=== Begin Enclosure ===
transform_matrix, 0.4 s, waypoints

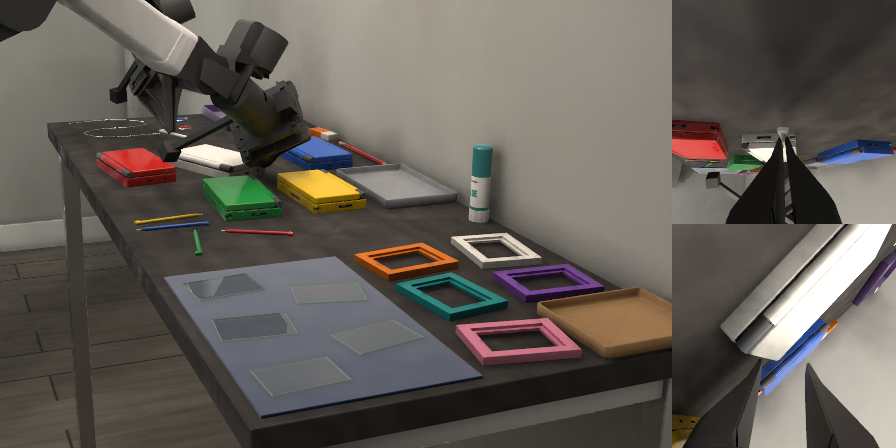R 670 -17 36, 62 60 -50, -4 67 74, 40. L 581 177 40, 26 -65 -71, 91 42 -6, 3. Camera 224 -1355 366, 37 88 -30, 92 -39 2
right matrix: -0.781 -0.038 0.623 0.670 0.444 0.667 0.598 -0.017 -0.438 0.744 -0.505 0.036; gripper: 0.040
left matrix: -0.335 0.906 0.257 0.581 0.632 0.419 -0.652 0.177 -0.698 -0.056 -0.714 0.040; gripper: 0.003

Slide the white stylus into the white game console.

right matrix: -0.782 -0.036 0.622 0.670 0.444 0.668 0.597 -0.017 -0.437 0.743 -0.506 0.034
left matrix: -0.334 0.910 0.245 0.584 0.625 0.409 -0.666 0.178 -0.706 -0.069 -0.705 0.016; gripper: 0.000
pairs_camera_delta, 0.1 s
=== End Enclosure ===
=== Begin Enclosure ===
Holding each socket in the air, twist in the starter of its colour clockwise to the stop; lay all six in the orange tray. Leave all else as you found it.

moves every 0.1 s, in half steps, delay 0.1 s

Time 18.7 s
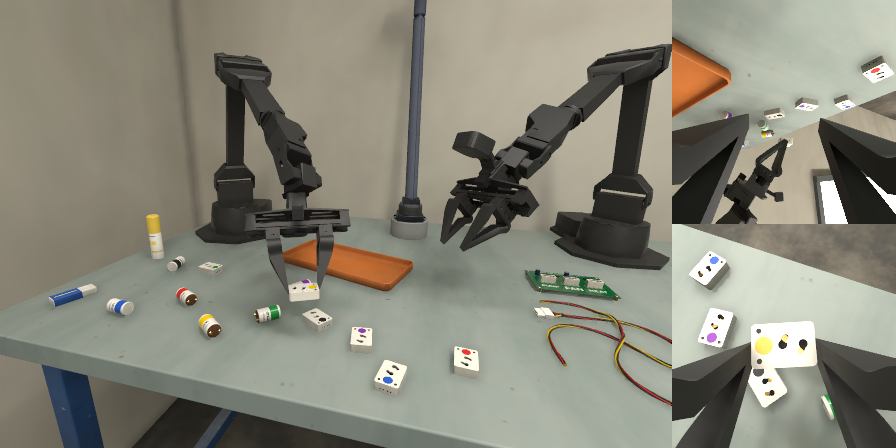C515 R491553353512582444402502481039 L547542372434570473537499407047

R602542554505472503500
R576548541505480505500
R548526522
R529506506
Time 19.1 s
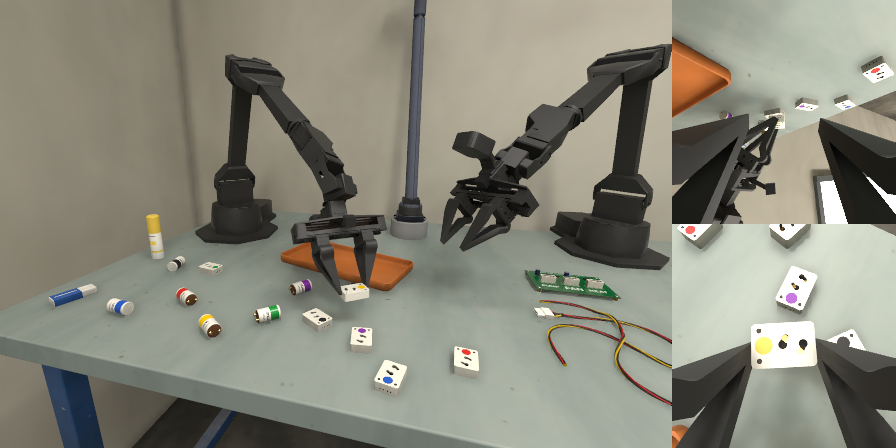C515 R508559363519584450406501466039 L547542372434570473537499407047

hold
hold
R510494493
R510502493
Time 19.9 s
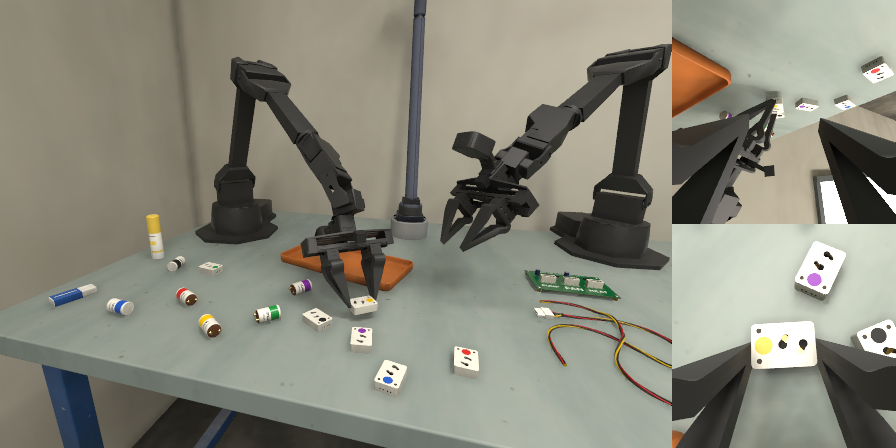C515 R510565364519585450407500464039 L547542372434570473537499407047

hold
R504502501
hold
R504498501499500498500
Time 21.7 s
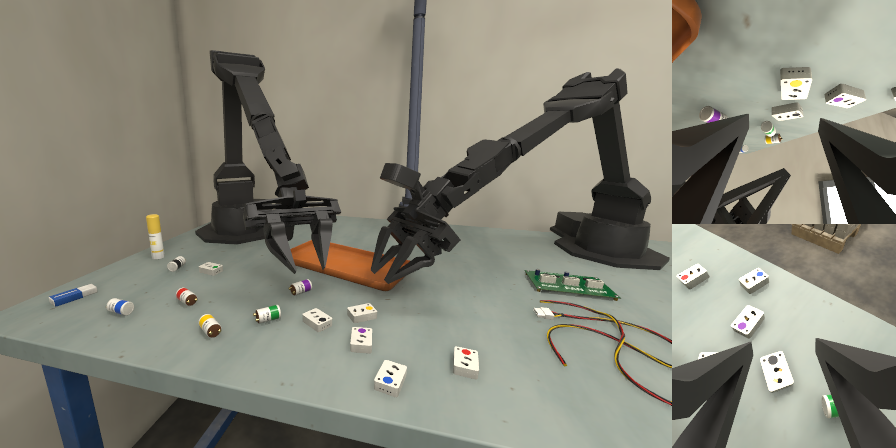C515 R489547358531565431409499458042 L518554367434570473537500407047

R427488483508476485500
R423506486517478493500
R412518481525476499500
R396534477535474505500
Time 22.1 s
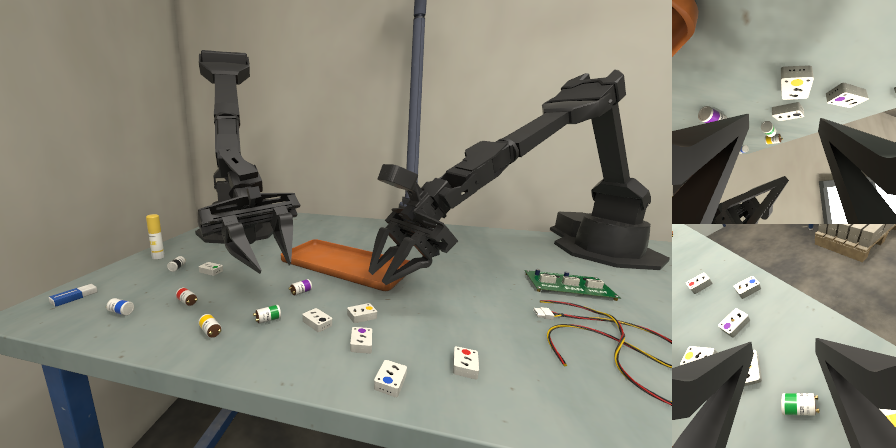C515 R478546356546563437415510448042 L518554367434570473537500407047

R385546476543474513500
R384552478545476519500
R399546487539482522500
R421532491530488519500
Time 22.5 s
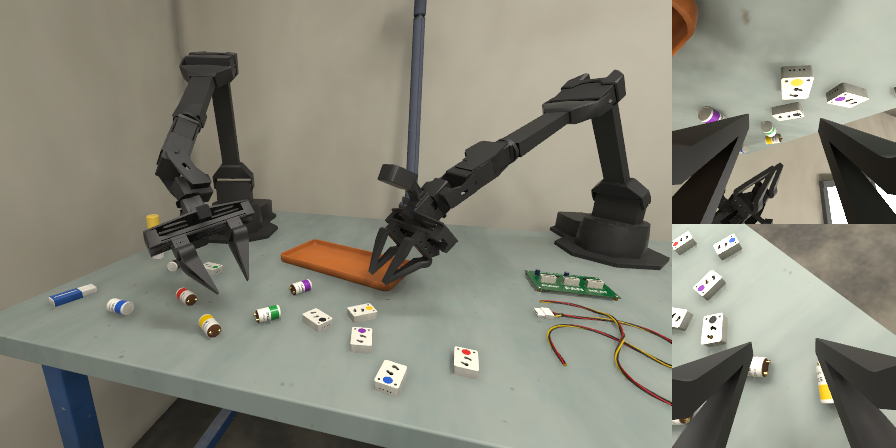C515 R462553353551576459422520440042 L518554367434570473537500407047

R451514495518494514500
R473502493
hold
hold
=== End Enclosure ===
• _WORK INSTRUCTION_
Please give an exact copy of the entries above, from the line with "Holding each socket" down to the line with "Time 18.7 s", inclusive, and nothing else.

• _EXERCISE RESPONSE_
Holding each socket in the air, twist in the starter of its colour clockwise to the stop; lay all six in the orange tray. Leave all else as you found it.

moves every 0.1 s, in half steps, delay 0.1 s

Time 18.7 s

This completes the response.